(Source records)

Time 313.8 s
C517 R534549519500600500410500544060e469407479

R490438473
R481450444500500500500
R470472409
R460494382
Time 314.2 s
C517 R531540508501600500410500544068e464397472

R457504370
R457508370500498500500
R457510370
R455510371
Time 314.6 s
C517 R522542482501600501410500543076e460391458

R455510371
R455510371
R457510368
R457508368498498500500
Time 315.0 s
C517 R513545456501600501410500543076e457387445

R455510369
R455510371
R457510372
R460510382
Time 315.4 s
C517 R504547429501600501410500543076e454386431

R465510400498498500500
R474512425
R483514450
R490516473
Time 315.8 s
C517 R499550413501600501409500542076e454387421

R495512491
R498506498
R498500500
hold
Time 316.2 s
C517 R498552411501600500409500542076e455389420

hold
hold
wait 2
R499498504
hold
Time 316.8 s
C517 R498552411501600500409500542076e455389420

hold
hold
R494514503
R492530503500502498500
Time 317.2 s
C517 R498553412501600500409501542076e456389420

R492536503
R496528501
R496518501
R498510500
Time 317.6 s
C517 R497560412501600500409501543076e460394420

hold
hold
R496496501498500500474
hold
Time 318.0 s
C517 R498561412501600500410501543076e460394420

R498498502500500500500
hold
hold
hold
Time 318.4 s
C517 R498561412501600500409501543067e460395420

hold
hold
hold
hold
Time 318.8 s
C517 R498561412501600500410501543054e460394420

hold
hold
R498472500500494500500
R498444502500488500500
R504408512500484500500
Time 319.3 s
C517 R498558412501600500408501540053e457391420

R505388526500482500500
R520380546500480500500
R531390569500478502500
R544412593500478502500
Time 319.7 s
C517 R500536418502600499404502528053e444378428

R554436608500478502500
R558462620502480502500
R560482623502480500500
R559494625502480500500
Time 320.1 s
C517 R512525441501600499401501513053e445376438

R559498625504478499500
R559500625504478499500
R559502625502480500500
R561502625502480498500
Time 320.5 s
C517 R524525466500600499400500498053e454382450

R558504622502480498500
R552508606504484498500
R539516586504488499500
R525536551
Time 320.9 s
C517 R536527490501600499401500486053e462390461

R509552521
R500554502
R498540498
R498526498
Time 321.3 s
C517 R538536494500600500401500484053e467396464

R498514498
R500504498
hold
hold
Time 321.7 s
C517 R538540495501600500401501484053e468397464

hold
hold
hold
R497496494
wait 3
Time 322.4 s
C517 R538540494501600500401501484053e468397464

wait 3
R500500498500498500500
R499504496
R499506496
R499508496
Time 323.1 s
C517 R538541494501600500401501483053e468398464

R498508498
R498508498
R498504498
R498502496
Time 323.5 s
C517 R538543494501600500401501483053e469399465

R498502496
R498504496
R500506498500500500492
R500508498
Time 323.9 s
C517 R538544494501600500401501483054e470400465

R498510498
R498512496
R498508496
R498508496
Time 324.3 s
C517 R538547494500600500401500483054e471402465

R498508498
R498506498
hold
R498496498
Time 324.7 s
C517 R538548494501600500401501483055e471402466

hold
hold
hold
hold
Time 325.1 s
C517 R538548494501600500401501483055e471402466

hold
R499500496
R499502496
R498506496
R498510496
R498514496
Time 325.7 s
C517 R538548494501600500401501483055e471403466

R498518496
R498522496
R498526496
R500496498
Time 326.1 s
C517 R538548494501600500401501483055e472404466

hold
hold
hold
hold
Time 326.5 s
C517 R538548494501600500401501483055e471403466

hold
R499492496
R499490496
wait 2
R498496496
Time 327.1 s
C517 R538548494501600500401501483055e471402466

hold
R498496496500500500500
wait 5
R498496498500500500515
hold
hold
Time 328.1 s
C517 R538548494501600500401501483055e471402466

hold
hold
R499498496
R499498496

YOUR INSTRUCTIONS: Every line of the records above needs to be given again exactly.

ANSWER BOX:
Time 313.8 s
C517 R534549519500600500410500544060e469407479

R490438473
R481450444500500500500
R470472409
R460494382
Time 314.2 s
C517 R531540508501600500410500544068e464397472

R457504370
R457508370500498500500
R457510370
R455510371
Time 314.6 s
C517 R522542482501600501410500543076e460391458

R455510371
R455510371
R457510368
R457508368498498500500
Time 315.0 s
C517 R513545456501600501410500543076e457387445

R455510369
R455510371
R457510372
R460510382
Time 315.4 s
C517 R504547429501600501410500543076e454386431

R465510400498498500500
R474512425
R483514450
R490516473
Time 315.8 s
C517 R499550413501600501409500542076e454387421

R495512491
R498506498
R498500500
hold
Time 316.2 s
C517 R498552411501600500409500542076e455389420

hold
hold
wait 2
R499498504
hold
Time 316.8 s
C517 R498552411501600500409500542076e455389420

hold
hold
R494514503
R492530503500502498500
Time 317.2 s
C517 R498553412501600500409501542076e456389420

R492536503
R496528501
R496518501
R498510500
Time 317.6 s
C517 R497560412501600500409501543076e460394420

hold
hold
R496496501498500500474
hold
Time 318.0 s
C517 R498561412501600500410501543076e460394420

R498498502500500500500
hold
hold
hold
Time 318.4 s
C517 R498561412501600500409501543067e460395420

hold
hold
hold
hold
Time 318.8 s
C517 R498561412501600500410501543054e460394420

hold
hold
R498472500500494500500
R498444502500488500500
R504408512500484500500
Time 319.3 s
C517 R498558412501600500408501540053e457391420

R505388526500482500500
R520380546500480500500
R531390569500478502500
R544412593500478502500
Time 319.7 s
C517 R500536418502600499404502528053e444378428

R554436608500478502500
R558462620502480502500
R560482623502480500500
R559494625502480500500
Time 320.1 s
C517 R512525441501600499401501513053e445376438

R559498625504478499500
R559500625504478499500
R559502625502480500500
R561502625502480498500
Time 320.5 s
C517 R524525466500600499400500498053e454382450

R558504622502480498500
R552508606504484498500
R539516586504488499500
R525536551
Time 320.9 s
C517 R536527490501600499401500486053e462390461

R509552521
R500554502
R498540498
R498526498
Time 321.3 s
C517 R538536494500600500401500484053e467396464

R498514498
R500504498
hold
hold
Time 321.7 s
C517 R538540495501600500401501484053e468397464

hold
hold
hold
R497496494
wait 3
Time 322.4 s
C517 R538540494501600500401501484053e468397464

wait 3
R500500498500498500500
R499504496
R499506496
R499508496
Time 323.1 s
C517 R538541494501600500401501483053e468398464

R498508498
R498508498
R498504498
R498502496
Time 323.5 s
C517 R538543494501600500401501483053e469399465

R498502496
R498504496
R500506498500500500492
R500508498
Time 323.9 s
C517 R538544494501600500401501483054e470400465

R498510498
R498512496
R498508496
R498508496
Time 324.3 s
C517 R538547494500600500401500483054e471402465

R498508498
R498506498
hold
R498496498
Time 324.7 s
C517 R538548494501600500401501483055e471402466

hold
hold
hold
hold
Time 325.1 s
C517 R538548494501600500401501483055e471402466

hold
R499500496
R499502496
R498506496
R498510496
R498514496
Time 325.7 s
C517 R538548494501600500401501483055e471403466

R498518496
R498522496
R498526496
R500496498
Time 326.1 s
C517 R538548494501600500401501483055e472404466

hold
hold
hold
hold
Time 326.5 s
C517 R538548494501600500401501483055e471403466

hold
R499492496
R499490496
wait 2
R498496496
Time 327.1 s
C517 R538548494501600500401501483055e471402466

hold
R498496496500500500500
wait 5
R498496498500500500515
hold
hold
Time 328.1 s
C517 R538548494501600500401501483055e471402466

hold
hold
R499498496
R499498496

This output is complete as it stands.